The Hard Years - Gaol & The Workhouse
When Henry was enrolled in the St Stephen's Daily & Sunday School at Woodville in South Derbyshire at the beginning of March 1848, and baptised there a few days later, his Aunt Harriot stood as godmother.  Perhaps his uncle Frederick was contributing financially, but when he, too, died in January 1849, it is unlikely that Henry continued with his schooling.  On 25 April 1850, his mother Ann was arrested in Burton-upon-Trent by the town's first regular police officer, Richard Roe, and charged with stealing clothes and food in the High Street.  Despite her being presented to the Stafford court as having conducted the acts "while in a state of unconsciousness and absence of mind", due to her being an epileptic, she was sent to gaol and her son Henry was committed to the Ashby Workhouse.  Ann and Henry spent the next seven years in the workhouse, before Ann died in 1857, and Henry went to live and work with Ann's half brother Thomas Benfield (1823-1898) at Princes End near Birmingham.

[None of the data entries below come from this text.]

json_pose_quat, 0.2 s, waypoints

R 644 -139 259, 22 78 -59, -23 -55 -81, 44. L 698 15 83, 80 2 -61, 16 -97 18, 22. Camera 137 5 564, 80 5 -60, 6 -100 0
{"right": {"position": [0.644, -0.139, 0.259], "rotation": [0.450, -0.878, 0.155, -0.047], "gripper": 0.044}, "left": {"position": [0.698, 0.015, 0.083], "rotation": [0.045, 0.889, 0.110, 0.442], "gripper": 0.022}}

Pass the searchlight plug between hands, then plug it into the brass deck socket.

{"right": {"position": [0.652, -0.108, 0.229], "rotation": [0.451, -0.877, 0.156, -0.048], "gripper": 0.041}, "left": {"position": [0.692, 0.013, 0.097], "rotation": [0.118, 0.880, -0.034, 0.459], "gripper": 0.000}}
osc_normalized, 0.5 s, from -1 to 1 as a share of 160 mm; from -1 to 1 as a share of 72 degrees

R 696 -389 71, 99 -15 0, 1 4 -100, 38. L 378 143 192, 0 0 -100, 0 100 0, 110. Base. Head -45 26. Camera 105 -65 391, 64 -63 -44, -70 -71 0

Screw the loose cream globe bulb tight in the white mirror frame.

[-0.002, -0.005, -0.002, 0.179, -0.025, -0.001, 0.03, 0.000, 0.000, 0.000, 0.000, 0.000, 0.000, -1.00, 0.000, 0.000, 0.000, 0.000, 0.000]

Family in South Derbyshire
How did the jug - as well as several other documents and artefacts dating from before 1850 - survive Ann & Henry's seven year spell in the gaol and workhouse?  They didn't have many family members left in the area, although at the time of Ann's incarceration, Henry's aunt and godmother Harriott Bagnall was still alive.  It was possibly she who took Henry to the Ashby workhouse when she could no longer look after him herself.  Her own children were in their teens, and almost certainly already working.  In fact, her youngest son William Bagnall (1835-1847) had been killed in an accident at the Gresley Coal Pit, aged 11, only three years earlier.  It seems likely that the artefacts were entrusted to the care of Ann's half-sister Dorothy Lunn née Benfield (1814-1895) and her husband William Lunn (1814-1887), who were living in Swadlincote.  Henry's future wife, Henrietta Christina Benfield (1843-1917), was also living with the Lunns in the late 1850s and early 1860s, making this scenario even more likely.